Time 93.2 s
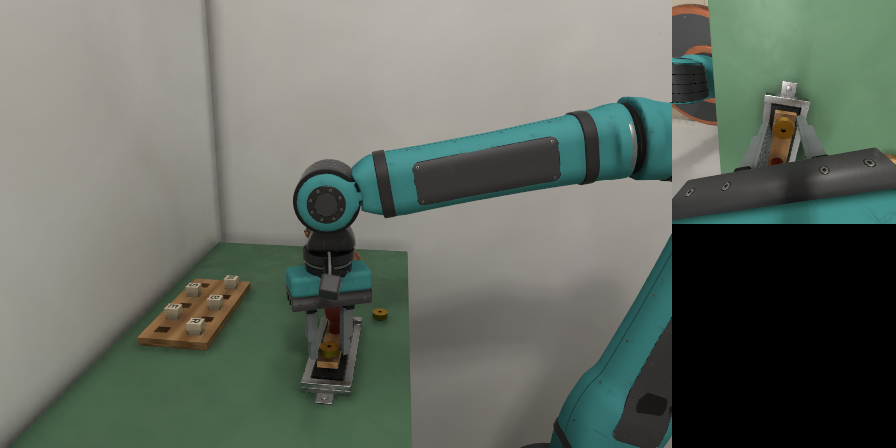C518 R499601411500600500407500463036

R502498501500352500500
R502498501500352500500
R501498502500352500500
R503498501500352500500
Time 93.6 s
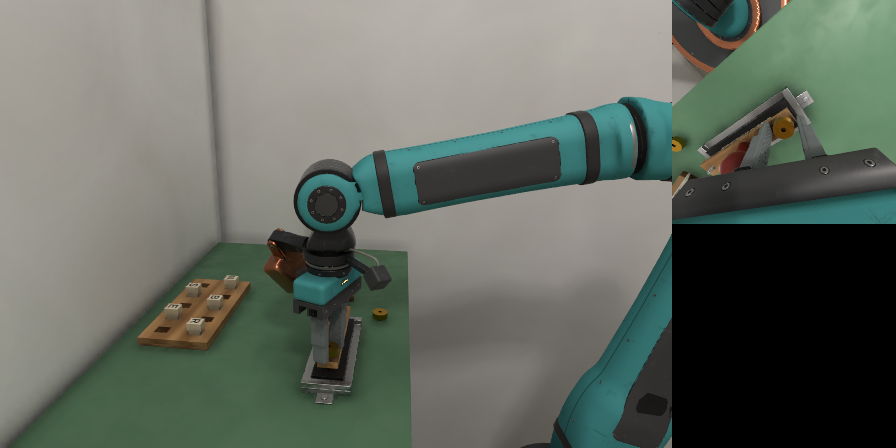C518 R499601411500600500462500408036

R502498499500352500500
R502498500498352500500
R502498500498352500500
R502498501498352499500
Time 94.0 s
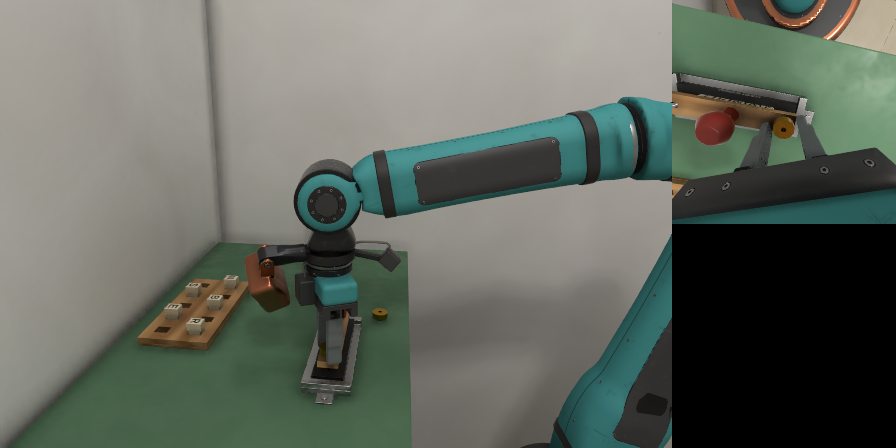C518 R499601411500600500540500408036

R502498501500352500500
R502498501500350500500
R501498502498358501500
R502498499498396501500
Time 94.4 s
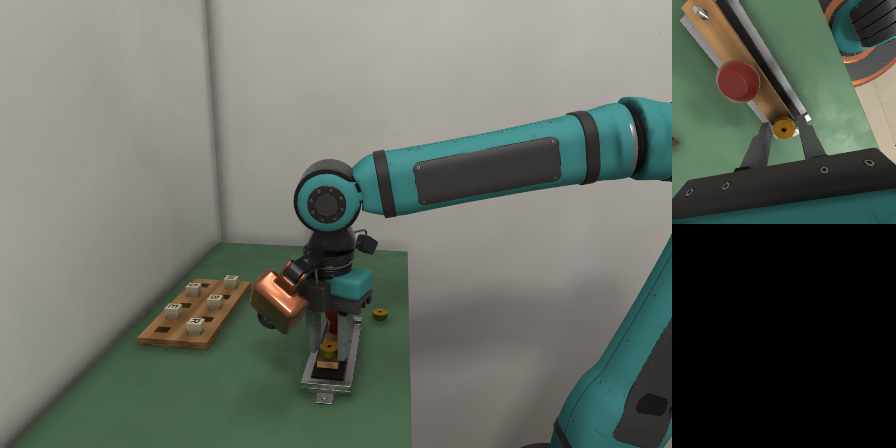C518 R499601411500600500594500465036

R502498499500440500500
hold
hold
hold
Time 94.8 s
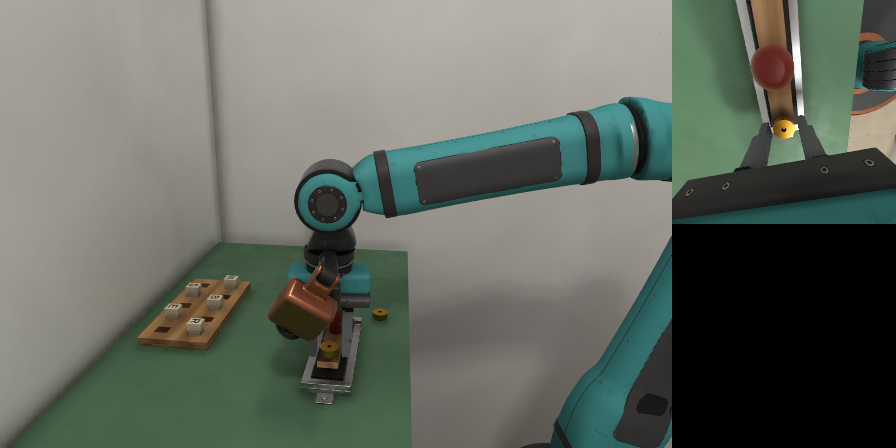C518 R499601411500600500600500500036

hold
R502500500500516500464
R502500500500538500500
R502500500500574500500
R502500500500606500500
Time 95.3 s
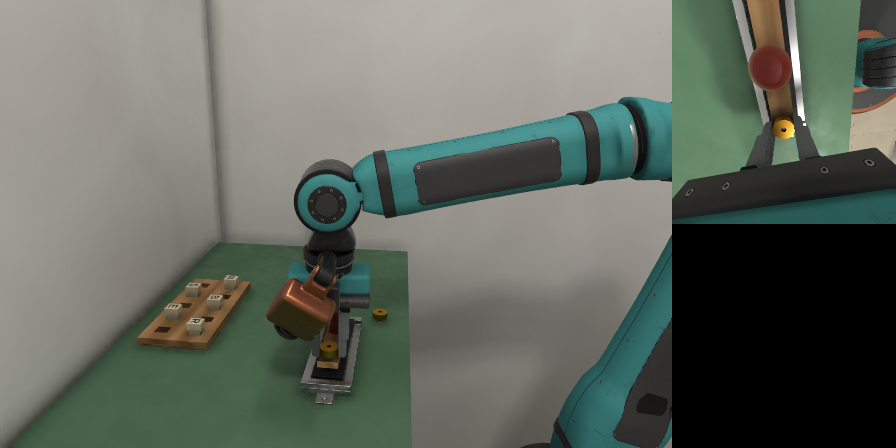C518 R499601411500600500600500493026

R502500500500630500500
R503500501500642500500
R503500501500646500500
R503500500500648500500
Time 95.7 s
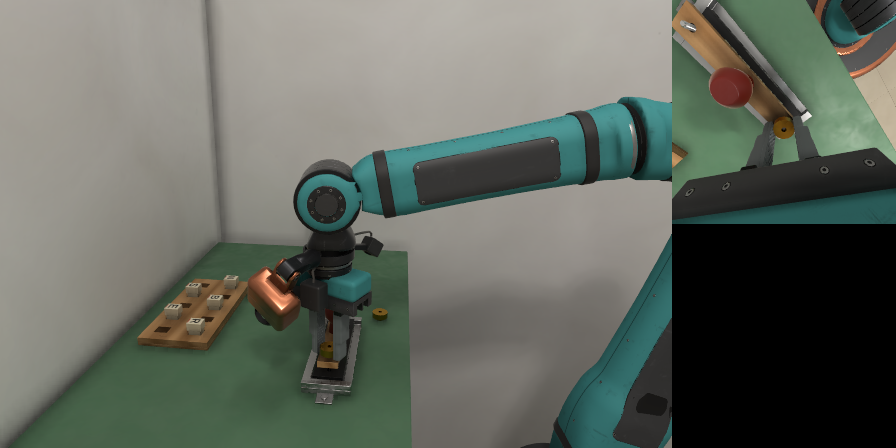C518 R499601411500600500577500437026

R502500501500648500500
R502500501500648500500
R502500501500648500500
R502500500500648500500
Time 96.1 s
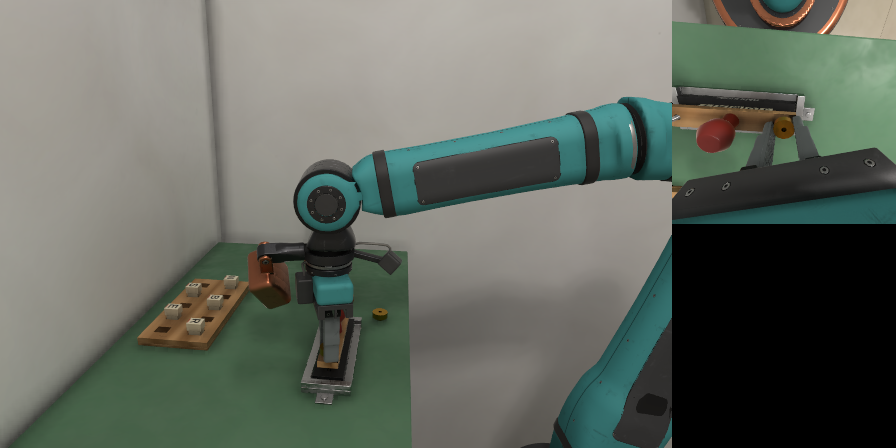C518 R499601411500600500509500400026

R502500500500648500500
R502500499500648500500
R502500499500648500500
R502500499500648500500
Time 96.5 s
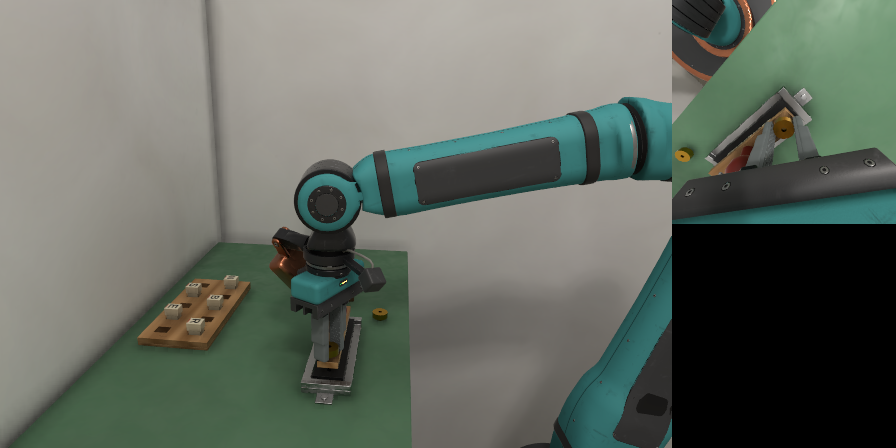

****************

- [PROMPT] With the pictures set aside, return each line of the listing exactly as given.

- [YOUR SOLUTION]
Time 93.2 s
C518 R499601411500600500407500463036

R502498501500352500500
R502498501500352500500
R501498502500352500500
R503498501500352500500
Time 93.6 s
C518 R499601411500600500462500408036

R502498499500352500500
R502498500498352500500
R502498500498352500500
R502498501498352499500
Time 94.0 s
C518 R499601411500600500540500408036

R502498501500352500500
R502498501500350500500
R501498502498358501500
R502498499498396501500
Time 94.4 s
C518 R499601411500600500594500465036

R502498499500440500500
hold
hold
hold
Time 94.8 s
C518 R499601411500600500600500500036

hold
R502500500500516500464
R502500500500538500500
R502500500500574500500
R502500500500606500500
Time 95.3 s
C518 R499601411500600500600500493026

R502500500500630500500
R503500501500642500500
R503500501500646500500
R503500500500648500500
Time 95.7 s
C518 R499601411500600500577500437026

R502500501500648500500
R502500501500648500500
R502500501500648500500
R502500500500648500500
Time 96.1 s
C518 R499601411500600500509500400026

R502500500500648500500
R502500499500648500500
R502500499500648500500
R502500499500648500500
Time 96.5 s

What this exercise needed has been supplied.